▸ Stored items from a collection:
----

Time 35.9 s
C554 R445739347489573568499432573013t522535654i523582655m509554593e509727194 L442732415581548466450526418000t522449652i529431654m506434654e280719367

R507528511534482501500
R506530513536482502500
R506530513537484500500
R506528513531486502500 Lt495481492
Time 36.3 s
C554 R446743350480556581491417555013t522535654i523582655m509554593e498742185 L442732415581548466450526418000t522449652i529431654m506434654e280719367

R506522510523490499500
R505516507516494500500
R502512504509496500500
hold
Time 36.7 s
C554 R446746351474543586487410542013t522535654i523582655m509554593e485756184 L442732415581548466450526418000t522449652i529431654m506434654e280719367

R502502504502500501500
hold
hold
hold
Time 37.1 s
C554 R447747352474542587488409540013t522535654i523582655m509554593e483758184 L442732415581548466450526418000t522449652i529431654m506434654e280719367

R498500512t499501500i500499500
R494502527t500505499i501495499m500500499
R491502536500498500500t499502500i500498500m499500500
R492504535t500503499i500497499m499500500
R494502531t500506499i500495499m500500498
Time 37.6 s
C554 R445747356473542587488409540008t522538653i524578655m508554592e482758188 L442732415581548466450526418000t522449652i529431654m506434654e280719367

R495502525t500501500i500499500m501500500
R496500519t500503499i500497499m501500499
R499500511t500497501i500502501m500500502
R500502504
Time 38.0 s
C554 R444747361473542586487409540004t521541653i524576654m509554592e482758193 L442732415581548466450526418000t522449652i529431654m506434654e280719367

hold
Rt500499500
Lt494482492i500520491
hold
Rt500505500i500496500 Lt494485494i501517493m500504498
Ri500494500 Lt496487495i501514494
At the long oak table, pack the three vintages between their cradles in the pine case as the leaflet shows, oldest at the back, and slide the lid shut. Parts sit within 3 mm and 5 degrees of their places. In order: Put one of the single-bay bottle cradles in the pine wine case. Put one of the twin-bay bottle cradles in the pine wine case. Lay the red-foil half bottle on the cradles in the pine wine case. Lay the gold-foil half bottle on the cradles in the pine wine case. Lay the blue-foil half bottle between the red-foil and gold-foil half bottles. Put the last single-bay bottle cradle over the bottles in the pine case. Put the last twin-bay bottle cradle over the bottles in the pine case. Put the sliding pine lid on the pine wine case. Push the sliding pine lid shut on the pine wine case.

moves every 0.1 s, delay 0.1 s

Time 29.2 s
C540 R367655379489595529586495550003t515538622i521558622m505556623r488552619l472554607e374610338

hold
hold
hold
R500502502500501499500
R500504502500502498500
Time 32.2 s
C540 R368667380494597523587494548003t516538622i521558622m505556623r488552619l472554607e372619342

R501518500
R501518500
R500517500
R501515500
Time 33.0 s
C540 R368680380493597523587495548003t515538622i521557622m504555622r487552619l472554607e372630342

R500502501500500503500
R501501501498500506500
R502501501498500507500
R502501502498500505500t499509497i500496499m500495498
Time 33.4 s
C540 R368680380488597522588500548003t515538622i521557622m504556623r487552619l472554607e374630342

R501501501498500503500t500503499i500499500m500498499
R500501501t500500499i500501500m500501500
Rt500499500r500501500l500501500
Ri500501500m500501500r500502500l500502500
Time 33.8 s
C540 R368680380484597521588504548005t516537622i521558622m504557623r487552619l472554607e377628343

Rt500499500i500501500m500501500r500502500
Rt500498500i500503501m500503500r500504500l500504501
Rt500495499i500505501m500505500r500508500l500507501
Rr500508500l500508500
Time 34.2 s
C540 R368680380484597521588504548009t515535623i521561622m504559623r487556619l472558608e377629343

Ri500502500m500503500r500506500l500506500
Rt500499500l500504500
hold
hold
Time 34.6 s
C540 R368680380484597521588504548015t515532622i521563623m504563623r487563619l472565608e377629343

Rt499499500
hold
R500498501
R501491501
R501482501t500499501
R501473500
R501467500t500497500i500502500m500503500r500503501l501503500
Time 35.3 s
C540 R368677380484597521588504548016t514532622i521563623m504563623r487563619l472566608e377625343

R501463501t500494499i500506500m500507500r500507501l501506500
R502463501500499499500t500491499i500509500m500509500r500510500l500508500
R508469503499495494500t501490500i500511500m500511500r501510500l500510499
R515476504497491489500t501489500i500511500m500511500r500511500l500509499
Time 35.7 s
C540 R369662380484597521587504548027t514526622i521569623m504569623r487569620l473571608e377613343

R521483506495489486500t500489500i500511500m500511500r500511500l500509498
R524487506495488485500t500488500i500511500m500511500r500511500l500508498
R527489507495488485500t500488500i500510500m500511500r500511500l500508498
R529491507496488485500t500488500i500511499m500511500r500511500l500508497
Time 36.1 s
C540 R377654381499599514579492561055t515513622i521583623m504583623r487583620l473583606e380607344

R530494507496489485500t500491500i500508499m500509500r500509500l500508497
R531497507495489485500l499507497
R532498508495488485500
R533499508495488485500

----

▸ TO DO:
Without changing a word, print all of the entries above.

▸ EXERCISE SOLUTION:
Time 35.9 s
C554 R445739347489573568499432573013t522535654i523582655m509554593e509727194 L442732415581548466450526418000t522449652i529431654m506434654e280719367

R507528511534482501500
R506530513536482502500
R506530513537484500500
R506528513531486502500 Lt495481492
Time 36.3 s
C554 R446743350480556581491417555013t522535654i523582655m509554593e498742185 L442732415581548466450526418000t522449652i529431654m506434654e280719367

R506522510523490499500
R505516507516494500500
R502512504509496500500
hold
Time 36.7 s
C554 R446746351474543586487410542013t522535654i523582655m509554593e485756184 L442732415581548466450526418000t522449652i529431654m506434654e280719367

R502502504502500501500
hold
hold
hold
Time 37.1 s
C554 R447747352474542587488409540013t522535654i523582655m509554593e483758184 L442732415581548466450526418000t522449652i529431654m506434654e280719367

R498500512t499501500i500499500
R494502527t500505499i501495499m500500499
R491502536500498500500t499502500i500498500m499500500
R492504535t500503499i500497499m499500500
R494502531t500506499i500495499m500500498
Time 37.6 s
C554 R445747356473542587488409540008t522538653i524578655m508554592e482758188 L442732415581548466450526418000t522449652i529431654m506434654e280719367

R495502525t500501500i500499500m501500500
R496500519t500503499i500497499m501500499
R499500511t500497501i500502501m500500502
R500502504
Time 38.0 s
C554 R444747361473542586487409540004t521541653i524576654m509554592e482758193 L442732415581548466450526418000t522449652i529431654m506434654e280719367

hold
Rt500499500
Lt494482492i500520491
hold
Rt500505500i500496500 Lt494485494i501517493m500504498
Ri500494500 Lt496487495i501514494
At the long oak table, pack the three vintages between their cradles in the pine case as the leaflet shows, oldest at the back, and slide the lid shut. Parts sit within 3 mm and 5 degrees of their places. In order: Put one of the single-bay bottle cradles in the pine wine case. Put one of the twin-bay bottle cradles in the pine wine case. Lay the red-foil half bottle on the cradles in the pine wine case. Lay the gold-foil half bottle on the cradles in the pine wine case. Lay the blue-foil half bottle between the red-foil and gold-foil half bottles. Put the last single-bay bottle cradle over the bottles in the pine case. Put the last twin-bay bottle cradle over the bottles in the pine case. Put the sliding pine lid on the pine wine case. Push the sliding pine lid shut on the pine wine case.

moves every 0.1 s, delay 0.1 s

Time 29.2 s
C540 R367655379489595529586495550003t515538622i521558622m505556623r488552619l472554607e374610338

hold
hold
hold
R500502502500501499500
R500504502500502498500
Time 32.2 s
C540 R368667380494597523587494548003t516538622i521558622m505556623r488552619l472554607e372619342

R501518500
R501518500
R500517500
R501515500
Time 33.0 s
C540 R368680380493597523587495548003t515538622i521557622m504555622r487552619l472554607e372630342

R500502501500500503500
R501501501498500506500
R502501501498500507500
R502501502498500505500t499509497i500496499m500495498
Time 33.4 s
C540 R368680380488597522588500548003t515538622i521557622m504556623r487552619l472554607e374630342

R501501501498500503500t500503499i500499500m500498499
R500501501t500500499i500501500m500501500
Rt500499500r500501500l500501500
Ri500501500m500501500r500502500l500502500
Time 33.8 s
C540 R368680380484597521588504548005t516537622i521558622m504557623r487552619l472554607e377628343

Rt500499500i500501500m500501500r500502500
Rt500498500i500503501m500503500r500504500l500504501
Rt500495499i500505501m500505500r500508500l500507501
Rr500508500l500508500
Time 34.2 s
C540 R368680380484597521588504548009t515535623i521561622m504559623r487556619l472558608e377629343

Ri500502500m500503500r500506500l500506500
Rt500499500l500504500
hold
hold
Time 34.6 s
C540 R368680380484597521588504548015t515532622i521563623m504563623r487563619l472565608e377629343

Rt499499500
hold
R500498501
R501491501
R501482501t500499501
R501473500
R501467500t500497500i500502500m500503500r500503501l501503500
Time 35.3 s
C540 R368677380484597521588504548016t514532622i521563623m504563623r487563619l472566608e377625343

R501463501t500494499i500506500m500507500r500507501l501506500
R502463501500499499500t500491499i500509500m500509500r500510500l500508500
R508469503499495494500t501490500i500511500m500511500r501510500l500510499
R515476504497491489500t501489500i500511500m500511500r500511500l500509499
Time 35.7 s
C540 R369662380484597521587504548027t514526622i521569623m504569623r487569620l473571608e377613343

R521483506495489486500t500489500i500511500m500511500r500511500l500509498
R524487506495488485500t500488500i500511500m500511500r500511500l500508498
R527489507495488485500t500488500i500510500m500511500r500511500l500508498
R529491507496488485500t500488500i500511499m500511500r500511500l500508497
Time 36.1 s
C540 R377654381499599514579492561055t515513622i521583623m504583623r487583620l473583606e380607344

R530494507496489485500t500491500i500508499m500509500r500509500l500508497
R531497507495489485500l499507497
R532498508495488485500
R533499508495488485500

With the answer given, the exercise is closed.